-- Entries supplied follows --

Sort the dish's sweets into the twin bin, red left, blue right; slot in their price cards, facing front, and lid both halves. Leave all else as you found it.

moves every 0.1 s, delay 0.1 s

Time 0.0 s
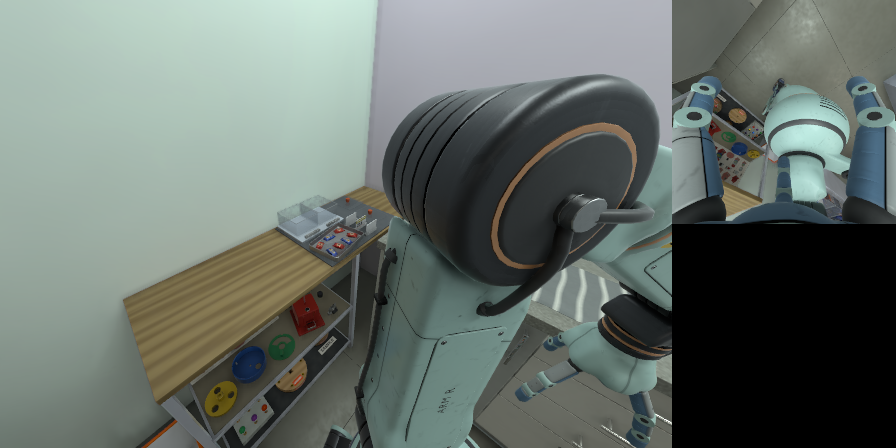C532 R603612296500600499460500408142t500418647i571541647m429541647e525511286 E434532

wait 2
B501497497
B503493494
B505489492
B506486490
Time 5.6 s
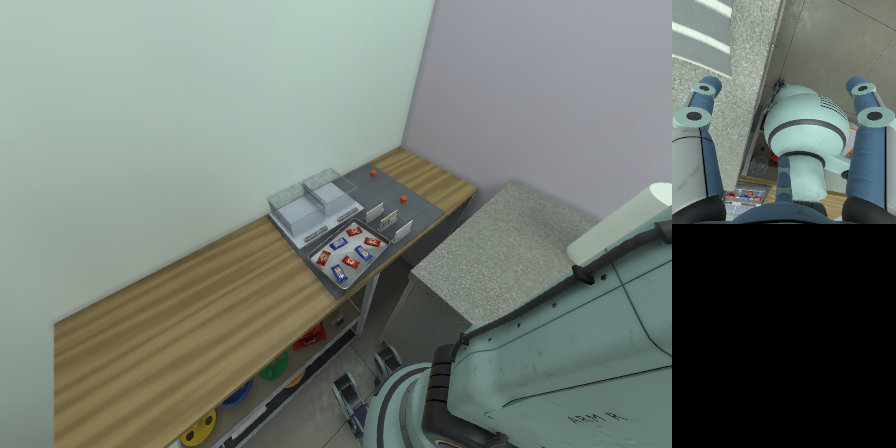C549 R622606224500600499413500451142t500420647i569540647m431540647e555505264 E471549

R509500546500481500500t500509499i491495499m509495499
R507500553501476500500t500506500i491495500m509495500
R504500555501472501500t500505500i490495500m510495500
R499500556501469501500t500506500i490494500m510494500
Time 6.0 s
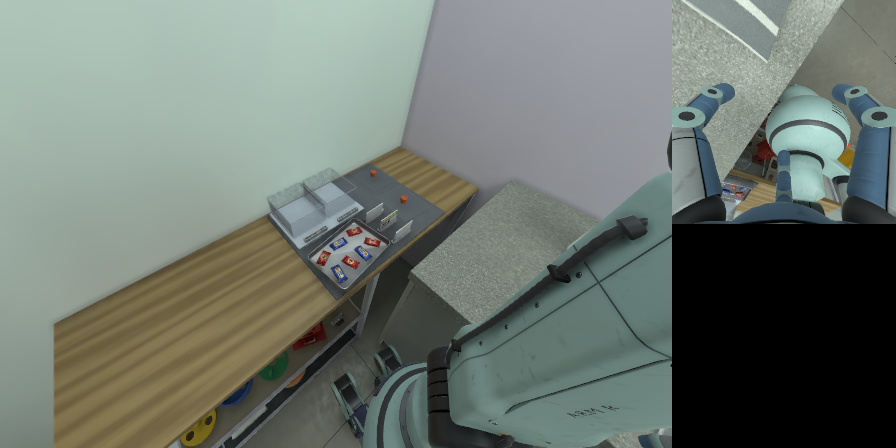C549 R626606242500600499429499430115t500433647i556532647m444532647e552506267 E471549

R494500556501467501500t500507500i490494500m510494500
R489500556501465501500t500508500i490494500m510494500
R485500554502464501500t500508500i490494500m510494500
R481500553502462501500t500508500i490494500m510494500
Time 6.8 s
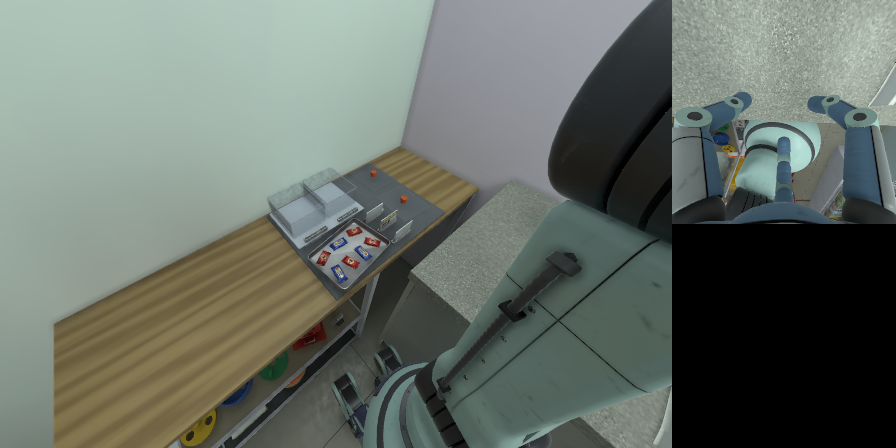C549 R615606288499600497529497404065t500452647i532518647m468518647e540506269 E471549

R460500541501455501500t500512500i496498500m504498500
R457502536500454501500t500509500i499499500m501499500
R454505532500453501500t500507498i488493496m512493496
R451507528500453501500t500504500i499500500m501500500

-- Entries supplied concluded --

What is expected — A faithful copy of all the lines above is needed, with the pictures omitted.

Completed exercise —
Sort the dish's sweets into the twin bin, red left, blue right; slot in their price cards, facing front, and lid both halves. Leave all else as you found it.

moves every 0.1 s, delay 0.1 s

Time 0.0 s
C532 R603612296500600499460500408142t500418647i571541647m429541647e525511286 E434532

wait 2
B501497497
B503493494
B505489492
B506486490
Time 5.6 s
C549 R622606224500600499413500451142t500420647i569540647m431540647e555505264 E471549

R509500546500481500500t500509499i491495499m509495499
R507500553501476500500t500506500i491495500m509495500
R504500555501472501500t500505500i490495500m510495500
R499500556501469501500t500506500i490494500m510494500
Time 6.0 s
C549 R626606242500600499429499430115t500433647i556532647m444532647e552506267 E471549

R494500556501467501500t500507500i490494500m510494500
R489500556501465501500t500508500i490494500m510494500
R485500554502464501500t500508500i490494500m510494500
R481500553502462501500t500508500i490494500m510494500
Time 6.8 s
C549 R615606288499600497529497404065t500452647i532518647m468518647e540506269 E471549

R460500541501455501500t500512500i496498500m504498500
R457502536500454501500t500509500i499499500m501499500
R454505532500453501500t500507498i488493496m512493496
R451507528500453501500t500504500i499500500m501500500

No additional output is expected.